In situations where startup time is critical, such as command-line interfaces, applications, or core libraries, programmers may place all import statements not required for runtime execution within a ‘TYPE_CHECKING block’, or even defer certain imports to within functions. The typing module itself though can take as much as 10ms to import, longer than Python takes to initialize. The time taken to import the typing module clearly cannot be ignored.

To avoid importing TYPE_CHECKING from typing, developers currently define a module-level variable such as TYPE_CHECKING = False or use code like if False:  # TYPE_CHECKING. Providing a standard method will allow many tools to implement the same behavior consistently. It will also allow third-party tools in the ecosystem to standardize on a single behavior with guaranteed semantics, as for example some static type checkers currently do not permit local constants, only recognizing typing.TYPE_CHECKING.

Specification

TYPE_CHECKING is a built-in constant and its value is False. Unlike True, False, None, and __debug__, TYPE_CHECKING is not a real constant; assigning to it will not raise a SyntaxError.

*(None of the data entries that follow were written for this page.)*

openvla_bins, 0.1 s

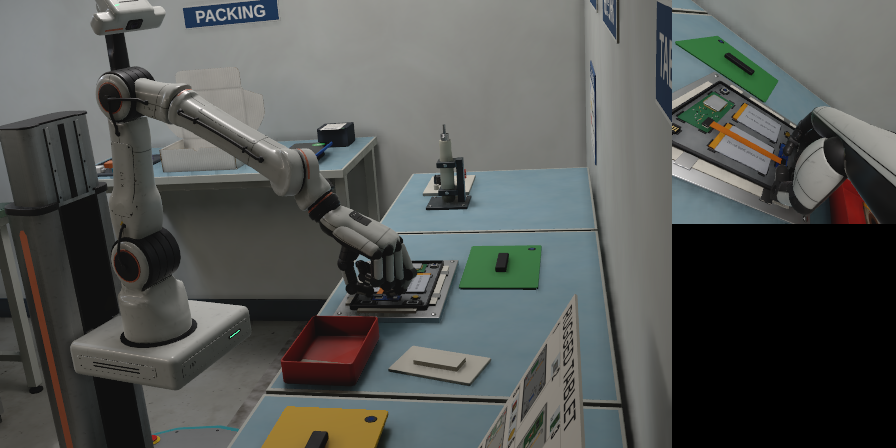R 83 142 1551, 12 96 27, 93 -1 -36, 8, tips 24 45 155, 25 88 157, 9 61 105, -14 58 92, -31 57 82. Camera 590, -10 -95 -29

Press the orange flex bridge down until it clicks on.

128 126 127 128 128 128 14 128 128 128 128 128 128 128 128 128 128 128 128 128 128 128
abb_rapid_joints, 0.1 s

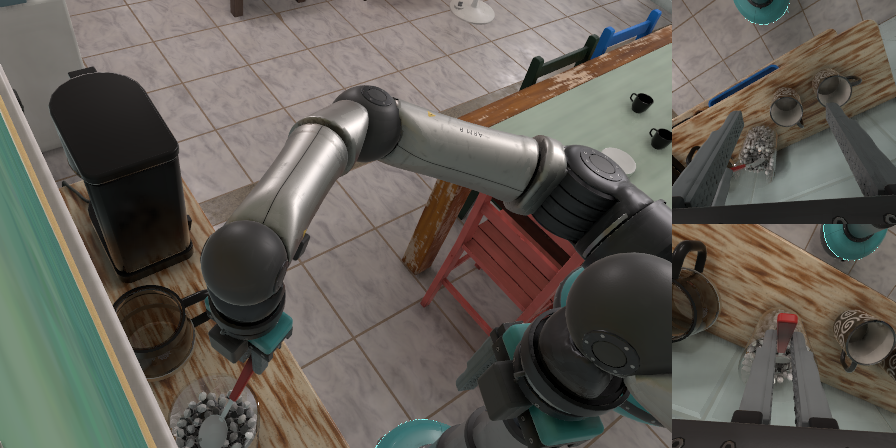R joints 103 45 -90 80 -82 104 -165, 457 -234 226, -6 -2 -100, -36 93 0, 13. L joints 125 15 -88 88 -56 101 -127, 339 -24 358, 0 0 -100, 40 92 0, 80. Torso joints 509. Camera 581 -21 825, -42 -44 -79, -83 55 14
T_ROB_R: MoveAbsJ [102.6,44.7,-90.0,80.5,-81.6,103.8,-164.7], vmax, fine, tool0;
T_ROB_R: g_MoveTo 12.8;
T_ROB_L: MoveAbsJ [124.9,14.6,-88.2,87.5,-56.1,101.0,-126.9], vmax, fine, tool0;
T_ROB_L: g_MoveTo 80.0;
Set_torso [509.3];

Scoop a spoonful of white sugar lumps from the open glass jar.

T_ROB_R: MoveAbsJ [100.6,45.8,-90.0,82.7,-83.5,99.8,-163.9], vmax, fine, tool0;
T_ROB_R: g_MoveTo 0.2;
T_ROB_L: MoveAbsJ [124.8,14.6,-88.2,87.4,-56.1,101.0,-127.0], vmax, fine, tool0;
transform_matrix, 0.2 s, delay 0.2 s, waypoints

Static type checkers must treat TYPE_CHECKING as True, similar to typing.TYPE_CHECKING.

If this PEP is accepted, the new TYPE_CHECKING constant will be the preferred approach and importing typing.TYPE_CHECKING will be deprecated. To minimize the runtime impact of typing, this deprecation will generate DeprecationWarning no sooner than Python 3.13’s end of life, scheduled for October 2029.

Instead, type checkers may warn about such deprecated usage when the target version of the checked program is signalled to be Python 3.14 or newer.

Backwards Compatibility

Since TYPE_CHECKING doesn’t prohibit assignment, existing code using TYPE_CHECKING will continue to work.

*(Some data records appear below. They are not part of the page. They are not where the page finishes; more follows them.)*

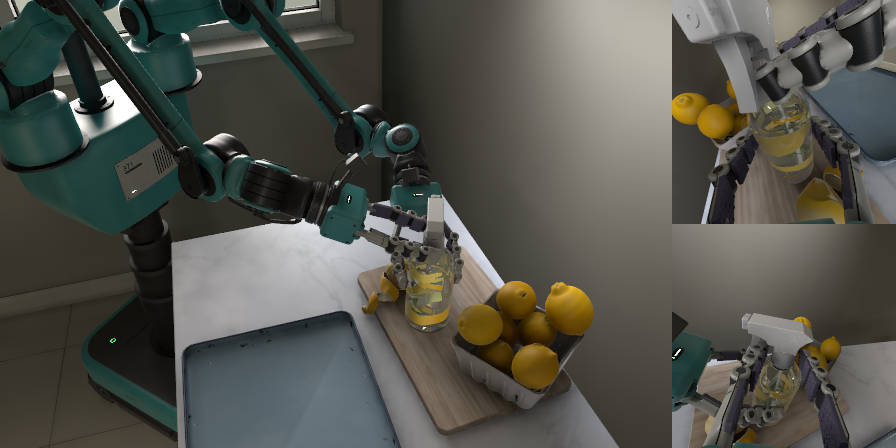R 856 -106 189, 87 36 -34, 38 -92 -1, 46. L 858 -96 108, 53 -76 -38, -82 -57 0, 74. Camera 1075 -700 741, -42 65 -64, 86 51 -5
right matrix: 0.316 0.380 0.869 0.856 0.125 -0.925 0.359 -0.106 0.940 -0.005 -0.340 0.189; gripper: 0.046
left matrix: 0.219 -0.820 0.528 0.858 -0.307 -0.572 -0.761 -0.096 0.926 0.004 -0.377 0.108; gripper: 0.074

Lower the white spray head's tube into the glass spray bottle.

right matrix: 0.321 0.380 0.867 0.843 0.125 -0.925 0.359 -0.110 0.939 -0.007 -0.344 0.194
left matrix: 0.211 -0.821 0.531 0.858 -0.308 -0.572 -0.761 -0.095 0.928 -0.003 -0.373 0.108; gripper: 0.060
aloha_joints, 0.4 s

# This code will continue to work
TYPE_CHECKING = False
from typing import TYPE_CHECKING

User can remove the assignment to TYPE_CHECKING after they stop using Python 3.13 or older versions.

How to Teach This

  • Use if TYPE_CHECKING: for skipping type-checking code at runtime.
  • Use from typing import TYPE_CHECKING to support Python versions before 3.14.
  • Workarounds like TYPE_CHECKING = False or if False:  # TYPE_CHECKING will continue to work, but are not recommended.

Reference Implementation

Rejected Ideas

Eliminate type-checking-only code

It is considered to add real constant named __type_checking__ to eliminate type-checking-only code at compile time.

However, adding real constant to language increase complexity of the language. Benefit from eliminating type-checking-only code is estimated to be not enough to justify the complexity.

Optimize import typing

Future optimizations may eliminate the need to avoid importing the typing module for startup time.

Even with such optimizations, there will still be use cases where minimizing imports is beneficial, such as running Python on embedded systems or in browsers.

Therefore, defining a constant for skipping type-checking-only code outside the typing module remains valuable.